June 5, 2008

Whatever it takes

Some of those that I pray for have no interest in spiritual matters and seemingly no concern that sin holds them captive. They consider their lives normal and are blind to God’s love for them and His desire to set them free from a bondage they do not even realize. For these I often say to God, “Whatever it takes.”

While ‘whatever it takes’ could mean a great disaster or a great blessing, today I read something else about what it will take. This passage is from Jeremiah 30:3-11. While it directly refers to Israel, it also reveals what God will do to free His people from the bondage of sin.
‘For behold, the days are coming,’ says the Lord, ‘that I will bring back from captivity My people Israel and Judah,’ says the Lord. ‘And I will cause them to return to the land that I gave to their fathers, and they shall possess it.’

Now these are the words that the Lord spoke concerning Israel and Judah. For thus says the Lord: ‘We have heard a voice of trembling, of fear, and not of peace. Ask now, and see, whether a man is ever in labor with child? So why do I see every man with his hands on his loins like a woman in labor, and all faces turned pale?

Alas! For that day is great, so that none is like it; and it is the time of Jacob’s trouble, but he shall be saved out of it. For it shall come to pass in that day,’ says the Lord of hosts, ‘That I will break his yoke from your neck, and will burst your bonds; foreigners shall no more enslave them. But they shall serve the Lord their God, and David their king, whom I will raise up for them.

Therefore do not fear, O My servant Jacob,’ says the Lord, ‘Nor be dismayed, O Israel; for behold, I will save you from afar, and your seed from the land of their captivity. Jacob shall return, have rest and be quiet, and no one shall make him afraid. For I am with you,’ says the Lord, ‘to save you; though I make a full end of all nations where I have scattered you, yet I will not make a complete end of you. But I will correct you in justice, and will not let you go altogether unpunished.’
My theological understanding says this speaks of that day when Jesus returns and the world enters a terrible tribulation. With that, my first thoughts brought despair; will those I pray for even live long enough to experience this soul-shattering event? If this is what it takes to set them free, will they miss out?

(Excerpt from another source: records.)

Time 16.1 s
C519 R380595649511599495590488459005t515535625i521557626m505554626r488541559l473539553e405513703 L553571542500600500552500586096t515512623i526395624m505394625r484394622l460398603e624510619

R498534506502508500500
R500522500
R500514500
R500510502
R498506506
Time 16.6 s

Like many Old Testament prophecies, fulfilment often comes in several ways. Sometimes it unfolds like a flower. Other times it applies to more than one thing. The author of today’s reading says something about this passage that is terrible in one sense, yet offers me greater hope in another. I will quote his words almost in their entirety:
This “day of trouble” is when sin is laid as a heavy burden upon a man’s conscience; when guilt presses him down into the dust of death, when his iniquities stare him in the face, and seem more in number than the hairs of his head; when he fears he shall be cast forever into the bottomless pit of hell, and have his portion with the hypocrites. This “day of trouble” is not literally a day, a portion of time meted out by the rising or setting sun, a space of twenty-four hours. The hands of a clock, or the shadow of a dial, cannot regulate spiritual troubles.

A day here means a season, be it long or short; be it a day, week month, or year. And as the season cannot be measured in length, so the trouble cannot be measured in depth. The only wise God deals out various measures of affliction to His people. All do not sink to the same depth, as all do not rise to the same height. All do not drink equally deep of the cup, yet all, each in their measure, pass through this day of trouble, wherein their fleshly religion is pulled to pieces, their self-righteousness marred, their presumptuous hopes crushed, and they brought into the state of the leper, to cry, “Unclean, unclean.”

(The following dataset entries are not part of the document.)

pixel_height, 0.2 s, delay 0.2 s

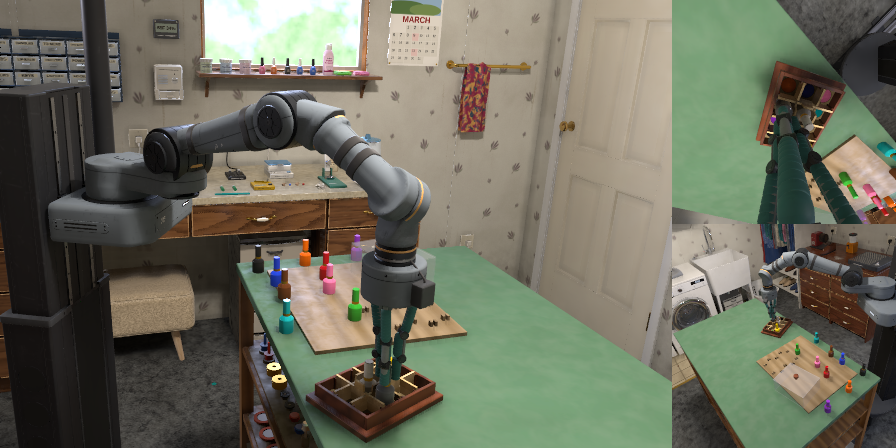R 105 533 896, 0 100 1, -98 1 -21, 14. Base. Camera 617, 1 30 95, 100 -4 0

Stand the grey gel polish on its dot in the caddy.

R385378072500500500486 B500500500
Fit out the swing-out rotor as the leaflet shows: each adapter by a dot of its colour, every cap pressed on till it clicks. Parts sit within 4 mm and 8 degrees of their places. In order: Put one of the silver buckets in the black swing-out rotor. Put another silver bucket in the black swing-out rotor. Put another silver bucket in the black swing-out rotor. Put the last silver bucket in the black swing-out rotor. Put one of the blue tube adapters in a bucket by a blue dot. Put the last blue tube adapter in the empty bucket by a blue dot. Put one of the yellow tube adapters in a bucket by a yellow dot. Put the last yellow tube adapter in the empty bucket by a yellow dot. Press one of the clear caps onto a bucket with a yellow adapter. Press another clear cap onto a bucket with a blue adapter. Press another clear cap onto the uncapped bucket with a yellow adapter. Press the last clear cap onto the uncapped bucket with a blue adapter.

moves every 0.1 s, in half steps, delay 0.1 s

Until a person has passed through this day of trouble, until he or she has experienced more or less of these exercises of soul, and known guilt and condemnation in conscience; until this person has struggled in this narrow pass, and had the rags of creature righteousness torn away from him, he or she can know nothing experimentally of the efficacy of Jesus’ atoning blood, nor feel the power of Christ’s resurrection.
God can get anyone’s attention. He might use calamity, physical and emotional distresses, tight places, and troubles, but in getting their attention, He must also bring them to the end of themselves, the end of thinking that they do not need Him. No one cries to God unless they are convinced that He is their only hope.

I would not be praying ‘whatever it takes’ unless I was totally convinced of this reality. He is our only hope.